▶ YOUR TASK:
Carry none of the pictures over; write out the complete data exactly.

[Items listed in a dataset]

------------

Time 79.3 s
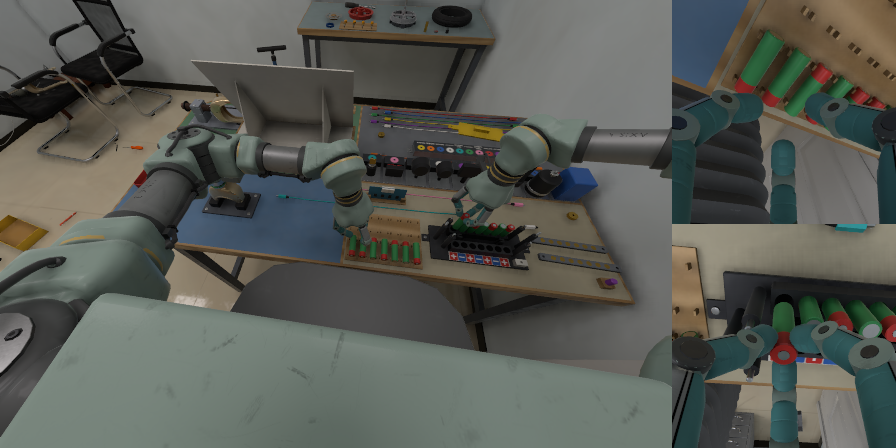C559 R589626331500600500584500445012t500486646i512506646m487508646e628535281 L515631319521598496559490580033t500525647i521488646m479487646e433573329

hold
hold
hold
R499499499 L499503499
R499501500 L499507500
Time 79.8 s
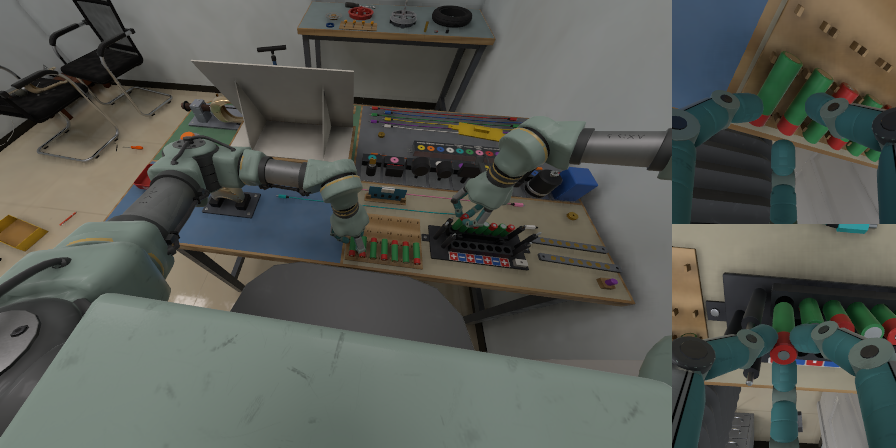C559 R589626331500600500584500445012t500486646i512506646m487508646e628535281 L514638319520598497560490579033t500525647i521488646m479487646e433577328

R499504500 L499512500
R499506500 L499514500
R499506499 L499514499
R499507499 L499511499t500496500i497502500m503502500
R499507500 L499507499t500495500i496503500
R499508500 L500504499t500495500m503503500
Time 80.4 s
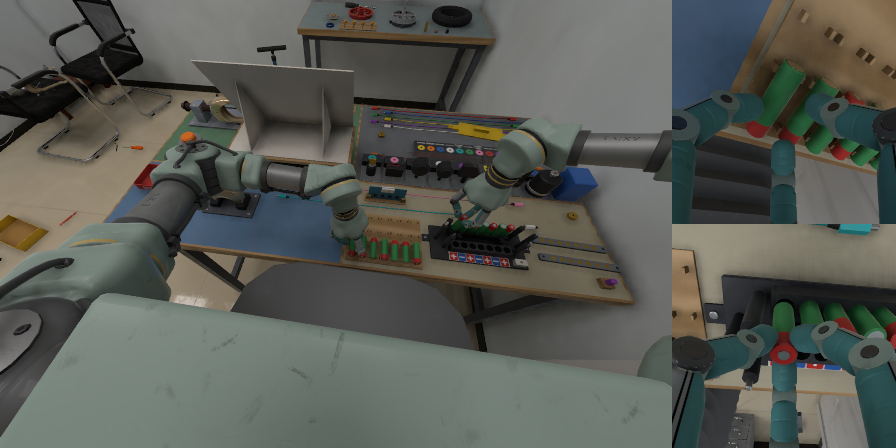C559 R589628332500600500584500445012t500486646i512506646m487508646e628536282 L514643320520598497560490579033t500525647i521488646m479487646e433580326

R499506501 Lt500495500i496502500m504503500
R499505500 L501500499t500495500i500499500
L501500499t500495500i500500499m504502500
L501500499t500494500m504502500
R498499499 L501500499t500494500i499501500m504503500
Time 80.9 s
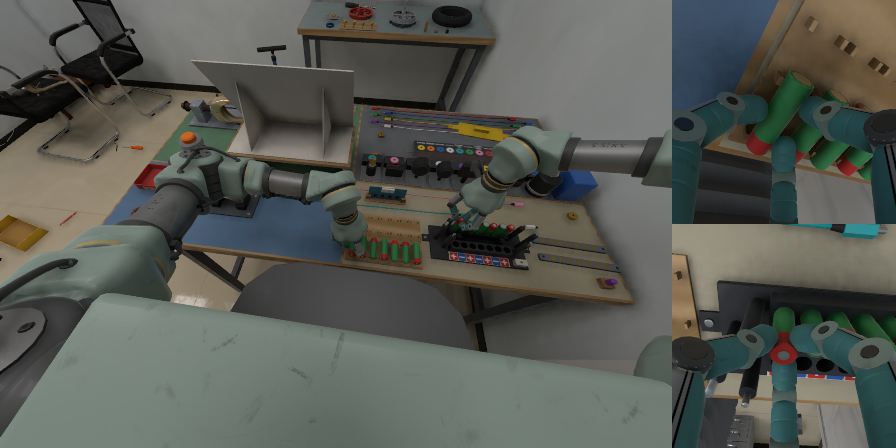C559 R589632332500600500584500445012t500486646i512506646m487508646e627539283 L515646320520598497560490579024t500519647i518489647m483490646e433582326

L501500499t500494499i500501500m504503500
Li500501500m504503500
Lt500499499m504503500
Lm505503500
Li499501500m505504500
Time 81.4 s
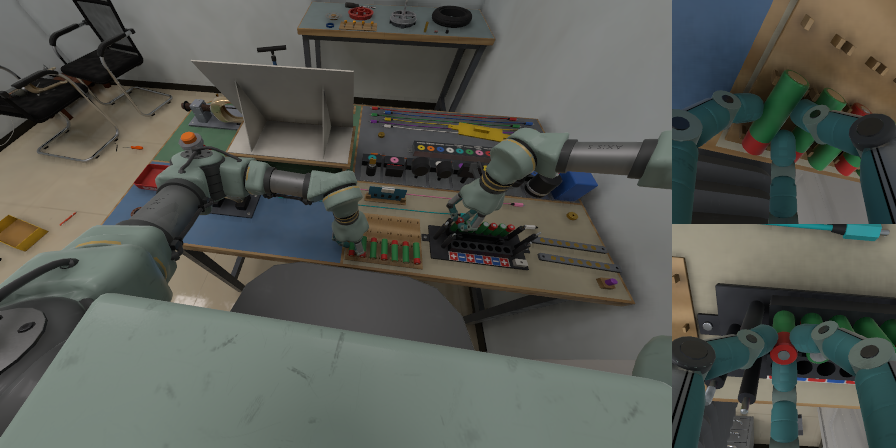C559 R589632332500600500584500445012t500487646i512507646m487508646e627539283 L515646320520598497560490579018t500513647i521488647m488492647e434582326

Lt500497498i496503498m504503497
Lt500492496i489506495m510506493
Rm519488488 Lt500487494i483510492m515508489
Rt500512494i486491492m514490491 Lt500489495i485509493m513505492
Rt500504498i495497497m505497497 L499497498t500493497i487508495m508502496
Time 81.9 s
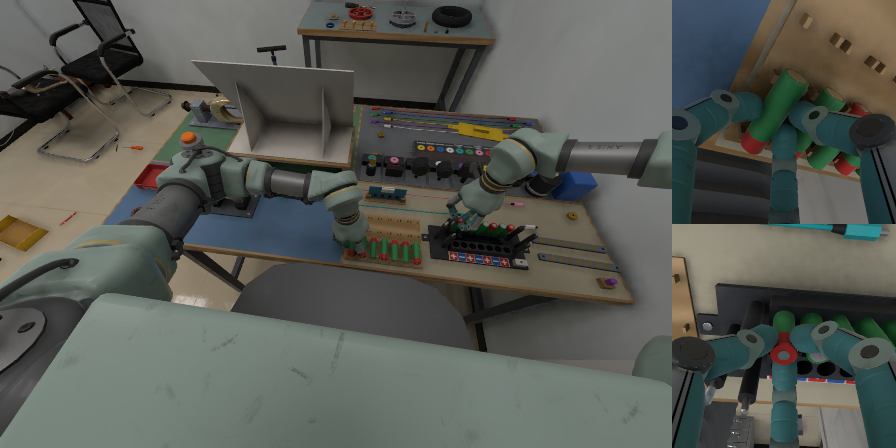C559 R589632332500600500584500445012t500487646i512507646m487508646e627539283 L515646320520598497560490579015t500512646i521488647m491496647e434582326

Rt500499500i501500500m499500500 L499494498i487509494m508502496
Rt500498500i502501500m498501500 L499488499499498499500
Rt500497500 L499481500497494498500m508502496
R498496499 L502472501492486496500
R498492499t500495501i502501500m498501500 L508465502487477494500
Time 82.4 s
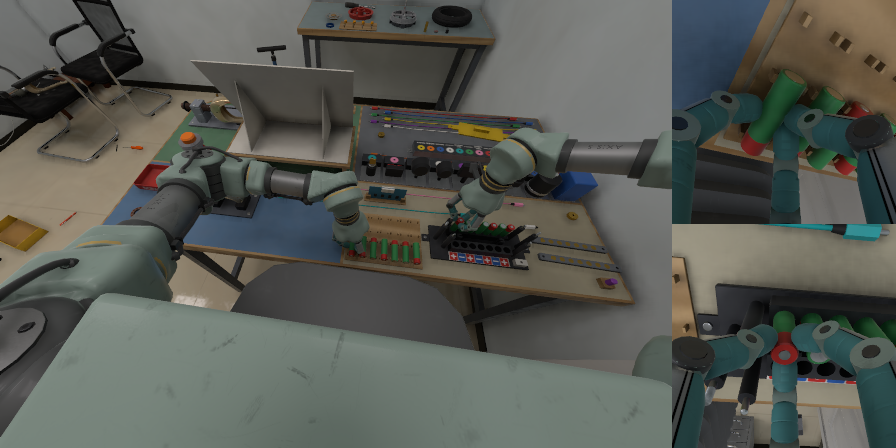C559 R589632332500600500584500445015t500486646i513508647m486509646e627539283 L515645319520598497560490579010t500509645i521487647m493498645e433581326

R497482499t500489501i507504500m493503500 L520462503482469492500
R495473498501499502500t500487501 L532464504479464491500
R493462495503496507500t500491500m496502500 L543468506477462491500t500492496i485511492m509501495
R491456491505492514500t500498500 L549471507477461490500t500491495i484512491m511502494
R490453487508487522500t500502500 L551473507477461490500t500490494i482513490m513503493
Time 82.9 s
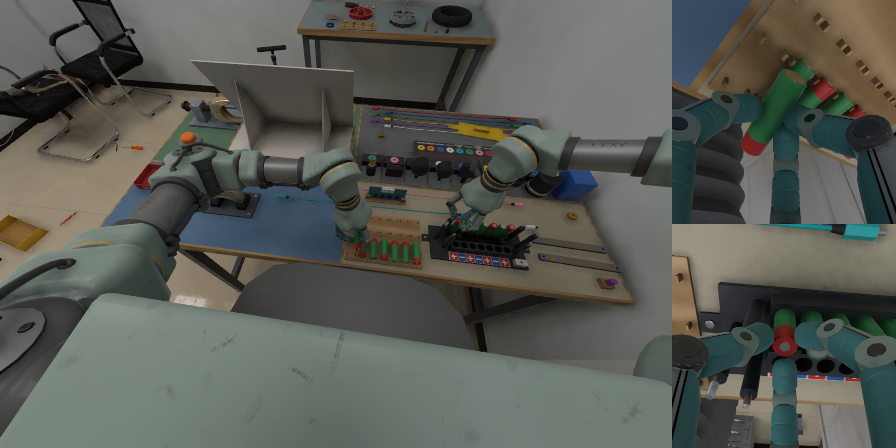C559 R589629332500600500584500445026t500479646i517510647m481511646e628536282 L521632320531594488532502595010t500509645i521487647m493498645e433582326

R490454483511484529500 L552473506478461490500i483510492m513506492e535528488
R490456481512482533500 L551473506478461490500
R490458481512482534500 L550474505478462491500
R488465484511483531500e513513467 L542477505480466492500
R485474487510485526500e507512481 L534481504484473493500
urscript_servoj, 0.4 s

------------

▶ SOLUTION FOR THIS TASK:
Time 79.3 s
C559 R589626331500600500584500445012t500486646i512506646m487508646e628535281 L515631319521598496559490580033t500525647i521488646m479487646e433573329

hold
hold
hold
R499499499 L499503499
R499501500 L499507500
Time 79.8 s
C559 R589626331500600500584500445012t500486646i512506646m487508646e628535281 L514638319520598497560490579033t500525647i521488646m479487646e433577328

R499504500 L499512500
R499506500 L499514500
R499506499 L499514499
R499507499 L499511499t500496500i497502500m503502500
R499507500 L499507499t500495500i496503500
R499508500 L500504499t500495500m503503500
Time 80.4 s
C559 R589628332500600500584500445012t500486646i512506646m487508646e628536282 L514643320520598497560490579033t500525647i521488646m479487646e433580326

R499506501 Lt500495500i496502500m504503500
R499505500 L501500499t500495500i500499500
L501500499t500495500i500500499m504502500
L501500499t500494500m504502500
R498499499 L501500499t500494500i499501500m504503500
Time 80.9 s
C559 R589632332500600500584500445012t500486646i512506646m487508646e627539283 L515646320520598497560490579024t500519647i518489647m483490646e433582326

L501500499t500494499i500501500m504503500
Li500501500m504503500
Lt500499499m504503500
Lm505503500
Li499501500m505504500
Time 81.4 s
C559 R589632332500600500584500445012t500487646i512507646m487508646e627539283 L515646320520598497560490579018t500513647i521488647m488492647e434582326

Lt500497498i496503498m504503497
Lt500492496i489506495m510506493
Rm519488488 Lt500487494i483510492m515508489
Rt500512494i486491492m514490491 Lt500489495i485509493m513505492
Rt500504498i495497497m505497497 L499497498t500493497i487508495m508502496
Time 81.9 s
C559 R589632332500600500584500445012t500487646i512507646m487508646e627539283 L515646320520598497560490579015t500512646i521488647m491496647e434582326

Rt500499500i501500500m499500500 L499494498i487509494m508502496
Rt500498500i502501500m498501500 L499488499499498499500
Rt500497500 L499481500497494498500m508502496
R498496499 L502472501492486496500
R498492499t500495501i502501500m498501500 L508465502487477494500
Time 82.4 s
C559 R589632332500600500584500445015t500486646i513508647m486509646e627539283 L515645319520598497560490579010t500509645i521487647m493498645e433581326

R497482499t500489501i507504500m493503500 L520462503482469492500
R495473498501499502500t500487501 L532464504479464491500
R493462495503496507500t500491500m496502500 L543468506477462491500t500492496i485511492m509501495
R491456491505492514500t500498500 L549471507477461490500t500491495i484512491m511502494
R490453487508487522500t500502500 L551473507477461490500t500490494i482513490m513503493
Time 82.9 s
C559 R589629332500600500584500445026t500479646i517510647m481511646e628536282 L521632320531594488532502595010t500509645i521487647m493498645e433582326

R490454483511484529500 L552473506478461490500i483510492m513506492e535528488
R490456481512482533500 L551473506478461490500
R490458481512482534500 L550474505478462491500
R488465484511483531500e513513467 L542477505480466492500
R485474487510485526500e507512481 L534481504484473493500
urscript_servoj, 0.4 s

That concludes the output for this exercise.